The local doctor, whose name proved to be Plumridge, was another matter. He was an old rather than merely elderly man, who showed every sign of being able to cope competently with whatever turned up. The dotty Mrs Anglebury, for instance, had turned up; she was presumably one of Dr Plumridge’s patients; he was to be detected as considering that a live and disturbed patient was more important than an undisturbable corpse. Not that he hadn’t examined the body with care. He didn’t seem to feel there was anything all that mysterious about it.
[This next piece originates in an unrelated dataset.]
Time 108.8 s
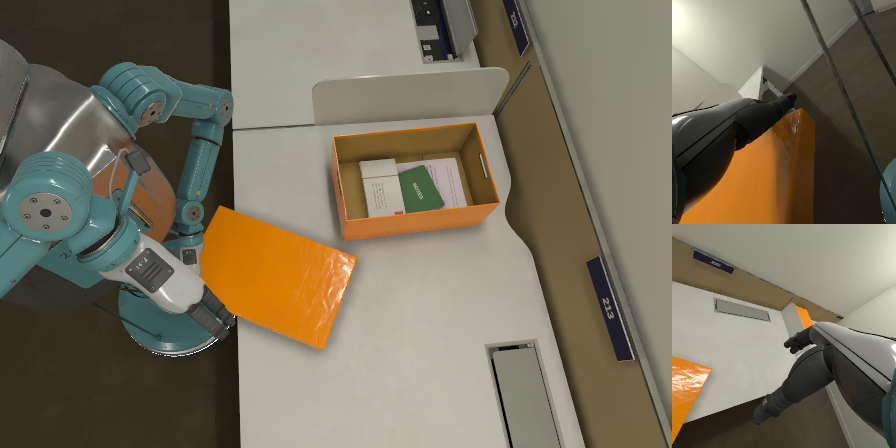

At least the constable appeared to have put Appleby low on his list for interrogation. He had perhaps provisionally concluded that Appleby was a valet or a footman. He was busy at the moment questioning Professor Snodgrass, and was receiving most of the replies from Dr Absolon, who had clearly decided that the distressed uncle of the dead man still needed all the support he could get. Appleby took the opportunity to move over to Plumridge, and murmur that he would appreciate a few words with him in the library. And Plumridge gave him a single swift glance, nodded, and followed him down the quadrant corridor.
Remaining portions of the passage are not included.